The main idea of the title: According to the conditions of the lucky number, the multiples of the lucky number are continuously deleted, and the lucky number is left. What is required is the number of lucky numbers in a certain interval.
Question analysis: This question directly simulates the steps of deletion, you can get an array of lucky numbers, and then find the number of lucky numbers in a given interval in the array.
Code explanation: First remove the multiples of 2 from the array, then there are only 1, 3, 5, 7, 9, 11, 13 left in the num array...
Then I take the second number in the array, which is 3, and delete all the numbers whose positions are multiples of 3, that is, keep the numbers that are not multiples of 3.
After such a loop, the num array becomes 1, 3, 7, 9, 13...
Then take the third number 7 in the array, so k in the code increments by 1 after each loop, indicating that this time the next lucky number is a multiple.

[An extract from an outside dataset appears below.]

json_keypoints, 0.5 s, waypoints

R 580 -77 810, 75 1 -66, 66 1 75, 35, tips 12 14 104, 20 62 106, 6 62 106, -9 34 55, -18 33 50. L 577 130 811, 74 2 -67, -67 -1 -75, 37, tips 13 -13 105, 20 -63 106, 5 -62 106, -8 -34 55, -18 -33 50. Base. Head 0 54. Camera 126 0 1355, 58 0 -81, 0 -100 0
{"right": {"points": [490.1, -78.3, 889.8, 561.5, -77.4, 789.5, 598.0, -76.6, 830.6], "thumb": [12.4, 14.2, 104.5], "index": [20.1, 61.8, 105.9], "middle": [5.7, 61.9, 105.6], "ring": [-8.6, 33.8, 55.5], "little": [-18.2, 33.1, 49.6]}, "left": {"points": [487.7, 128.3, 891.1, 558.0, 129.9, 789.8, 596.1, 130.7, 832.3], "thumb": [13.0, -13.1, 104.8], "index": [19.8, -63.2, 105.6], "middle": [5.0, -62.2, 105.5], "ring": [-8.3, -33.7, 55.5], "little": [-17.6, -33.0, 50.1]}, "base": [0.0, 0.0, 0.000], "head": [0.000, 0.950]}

Finally, take out the number of lucky numbers in the given interval.
Code display:
#include <iostream>
#include <string.h>
using namespace std;
int main(){
int m,n;
cin>>m>>n;
int num[n];
memset(num,0,sizeof(num));
for(int i=1;i<n;i++)
num[i] = i*2-1; //First remove the multiple of 2
int temp = 0;
int k=2;
int j = 1;
do{
temp = num[k++]; //Get the current lucky number, then the multiple of the lucky number will be deleted
for(int i=1;i<n;i++){
if(i%temp!=0)
num[j++] = num[i]; //Keep the lucky number in the current array
}
j = 1;
}while(temp<n);
int count = 0;
for(int i=1;i<n;i++){
if(num[i]>=n)
break;
if(num[i]>m)
count++;
}
cout<<count<<endl;
return 0;
}